Gabriela Vanga's multi-disciplinary practice often involves the actual as well as the intellectual participation of the viewer. Her work can be both physically and psychologically demanding, sometimes requiring the viewer to move along, behind or round a particular work in order to truly discover it, or to 'join in' a performance in order to render it complete. For the most part, however, Vanga's work encourages the viewer to abandon his or her received and unquestioned notions of what is 'made-up' and to begin to rethink the roles played in our lives by imagination, memory, and dreams, coupled with fiction, cinema and the media.
Vanga appears equally comfortable moving between photography, video, painting and installation in order to satisfy the conceptual demands of a given work. Accomplished at seducing the viewer into participating in her games, and adept at the pedagogical art of eliciting a systematic series of responses necessary for the psychological breaking down and reconstruction of the viewer's perception of identity, fact and fiction, Vanga is an artist whose practice challenges us to our very core, for ultimately she is asking us to reconsider what we believe to be true, and what we know to be real.
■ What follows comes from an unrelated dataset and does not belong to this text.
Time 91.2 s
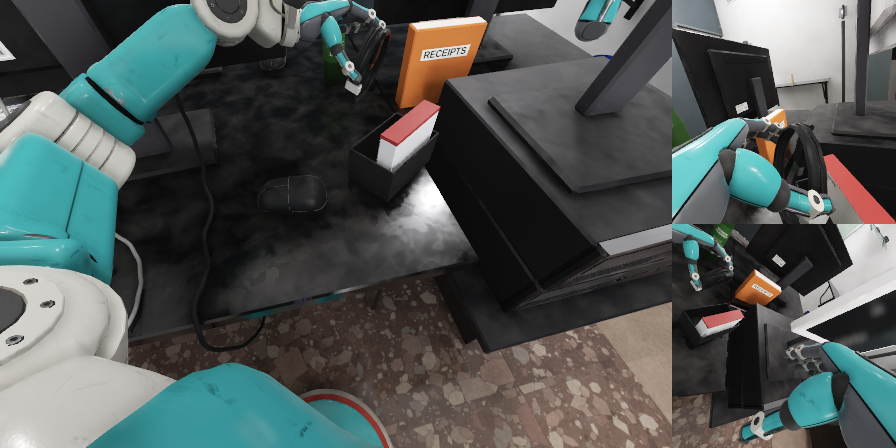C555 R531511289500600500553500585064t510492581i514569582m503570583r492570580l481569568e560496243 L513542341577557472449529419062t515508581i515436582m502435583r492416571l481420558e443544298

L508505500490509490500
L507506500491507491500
Janieta Eyre lives and works in Canada
Tessa Farmer lives and works in the United Kingdom.
Tami Ichino, born in Japan, lives and works in Switzerland.
Gabriela Vanga, born in Romania, lives and works in France.
Jane Neal
Art critic and curator Jane Neal writes regularly for a wide variety of international arts publications including Art Review, Modern Painters, Contemporary, Flash Art, Art in America, the Saatchi On-line Magazine and the British National Newspaper, The Independent on Sunday. She contributes to gallery publications in the form of catalogue essays and recently completed a text on Marcel Dzama for the programme of this year's prestigious Glyndebourne festival opera.
Her most recent curatorial projects include 'Cluj Connection' a show of seven young artists from Cluj-Napoca, Transylvania, Romania for Haunch of Venison, Zurich (24 November 2006 - 20 Jan 2007), 'Across the Trees: New Romanian Art Now for David Nolan Gallery, New York (23 Feb - 21 April 2007 and 'Eastern European Painting Now' for Lora Reynolds' Gallery, Austin, Texas (31 March - 5 May).
In addition to her writing and curating, Neal teaches 'British Art Post 1980' to students on the Stanford House Programme at Oxford University. She recently delivered a lecture entitled: 'Moving East: Why the art world is looking beyond its western capitals' to MFA students at the University of Southern California.